Cryptography for Delegation in Search
First musings on differences in "hiring" AI to develop better ideas
The last two posts introduced the idea of our societies as distributed systems and cast one aspect of our psychology as an optimization to speed up evolutionary search, by periodically generating hard-to-fake evidence of how qualified certain individuals are in important skills, even if those skills will only come into play much later. Then evolutionary search can focus its attention on the individuals already showing promising signs.
Let’s now imagine search processes where most of the work is done by AI. It’s helpful to be inspired by natural systems, but the scale will be different-enough that we should expect new challenges and opportunities. For instance, there may be much more total “thought” happening at once, and individual decisions may be made more-quickly.
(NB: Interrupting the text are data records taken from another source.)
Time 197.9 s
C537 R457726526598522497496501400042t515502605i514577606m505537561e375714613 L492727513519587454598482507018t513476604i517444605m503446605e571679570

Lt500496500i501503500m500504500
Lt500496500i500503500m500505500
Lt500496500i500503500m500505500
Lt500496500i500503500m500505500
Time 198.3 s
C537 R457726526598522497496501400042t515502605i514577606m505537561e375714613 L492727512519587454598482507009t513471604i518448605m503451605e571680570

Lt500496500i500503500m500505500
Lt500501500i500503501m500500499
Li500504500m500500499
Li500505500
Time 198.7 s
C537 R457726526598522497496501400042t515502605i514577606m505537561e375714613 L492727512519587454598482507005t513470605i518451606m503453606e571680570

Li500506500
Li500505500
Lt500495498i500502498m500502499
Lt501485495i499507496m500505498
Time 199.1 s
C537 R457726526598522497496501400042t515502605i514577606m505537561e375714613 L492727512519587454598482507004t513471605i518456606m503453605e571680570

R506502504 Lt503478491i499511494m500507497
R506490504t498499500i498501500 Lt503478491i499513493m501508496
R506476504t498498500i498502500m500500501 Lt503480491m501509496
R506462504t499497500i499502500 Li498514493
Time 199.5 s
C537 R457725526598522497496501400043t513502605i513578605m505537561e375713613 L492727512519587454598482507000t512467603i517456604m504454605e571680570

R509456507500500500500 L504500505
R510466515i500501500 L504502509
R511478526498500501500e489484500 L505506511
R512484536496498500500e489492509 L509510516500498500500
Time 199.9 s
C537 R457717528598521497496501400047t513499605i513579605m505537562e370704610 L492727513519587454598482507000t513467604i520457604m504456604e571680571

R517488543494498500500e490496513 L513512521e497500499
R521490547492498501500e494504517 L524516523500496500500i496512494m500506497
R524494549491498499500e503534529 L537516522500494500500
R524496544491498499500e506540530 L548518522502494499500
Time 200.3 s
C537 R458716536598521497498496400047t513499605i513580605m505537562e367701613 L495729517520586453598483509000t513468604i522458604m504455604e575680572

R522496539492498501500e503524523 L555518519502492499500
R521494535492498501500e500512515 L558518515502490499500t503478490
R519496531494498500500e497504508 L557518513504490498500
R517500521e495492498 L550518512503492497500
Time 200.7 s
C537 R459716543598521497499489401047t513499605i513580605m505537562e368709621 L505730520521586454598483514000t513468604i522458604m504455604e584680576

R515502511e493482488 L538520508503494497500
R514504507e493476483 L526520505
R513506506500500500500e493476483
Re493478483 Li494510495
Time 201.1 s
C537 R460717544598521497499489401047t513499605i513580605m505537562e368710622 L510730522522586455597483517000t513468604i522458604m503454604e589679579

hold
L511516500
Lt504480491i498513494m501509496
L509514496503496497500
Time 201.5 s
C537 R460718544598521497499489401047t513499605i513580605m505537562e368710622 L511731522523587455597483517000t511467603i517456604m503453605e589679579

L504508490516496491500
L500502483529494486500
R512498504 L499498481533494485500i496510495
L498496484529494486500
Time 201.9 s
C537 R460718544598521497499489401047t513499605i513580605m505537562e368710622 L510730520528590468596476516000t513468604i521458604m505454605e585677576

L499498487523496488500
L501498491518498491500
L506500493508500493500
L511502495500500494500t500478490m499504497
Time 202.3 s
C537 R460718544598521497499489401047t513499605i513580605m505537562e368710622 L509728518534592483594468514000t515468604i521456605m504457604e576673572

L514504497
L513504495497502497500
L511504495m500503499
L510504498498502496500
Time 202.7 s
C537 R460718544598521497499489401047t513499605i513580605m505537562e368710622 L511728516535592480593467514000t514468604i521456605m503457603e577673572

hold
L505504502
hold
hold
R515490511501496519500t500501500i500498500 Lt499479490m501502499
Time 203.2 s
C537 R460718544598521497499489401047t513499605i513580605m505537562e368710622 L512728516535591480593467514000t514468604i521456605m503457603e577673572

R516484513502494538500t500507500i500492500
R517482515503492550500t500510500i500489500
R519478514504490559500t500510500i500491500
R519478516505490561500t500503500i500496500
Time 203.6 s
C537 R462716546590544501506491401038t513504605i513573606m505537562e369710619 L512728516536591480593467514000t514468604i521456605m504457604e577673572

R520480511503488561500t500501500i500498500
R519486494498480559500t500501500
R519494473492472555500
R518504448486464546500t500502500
To be slightly more concrete, let me focus on search for technological advancement. I’ll consider as in-scope, for example, both scientific progress in understanding the natural world and development of a software product for a company. Examples like creating more-compelling art will be out-of-scope. The idea is that this broad domain aims for useful solutions where it is relatively clear how to evaluate final, applied solutions objectively.
We’re used to a complex human system that searches within this space. It involves incentive-compatible tricks like tenure and patents. A largely automated alternative probably works very differently. This post and the next will introduce ingredients from computer science that may come to play large roles, even though they aren’t used similarly in innovation ecosystems today. Then the following two posts will sketch how to apply these tools to specific goals from AI safety and science fiction.
One of the questions we will work our way up to answering is, what are some fundamentally different possibilities when we “hire” AI agents rather than humans to help find new technical solutions, especially when we are very concerned with the accuracy of their conclusions?
Basics of Cryptography
Cryptography is a broad discipline that is surprisingly hard to describe completely in one pithy phrase. I’m going to settle for describing it as supporting secure use of untrusted intermediaries. The most-traditional variation is encryption, which supports one party sending a secret message to another. The intermediary could be a computer network or a human messenger carrying an envelope that, if opened, seems to contain gibberish, to a reader who doesn’t know the secret key.
However, digital signatures are another important family of cryptographic operation. They make it possible to confirm who wrote a message, since that party signs the message in a way that is hard to forge. With public-key cryptography, the signer’s private key (not shared with anyone else) has a corresponding public key that can be publicized widely, and then anyone who has the public key can check efficiently that a message was signed with the private key.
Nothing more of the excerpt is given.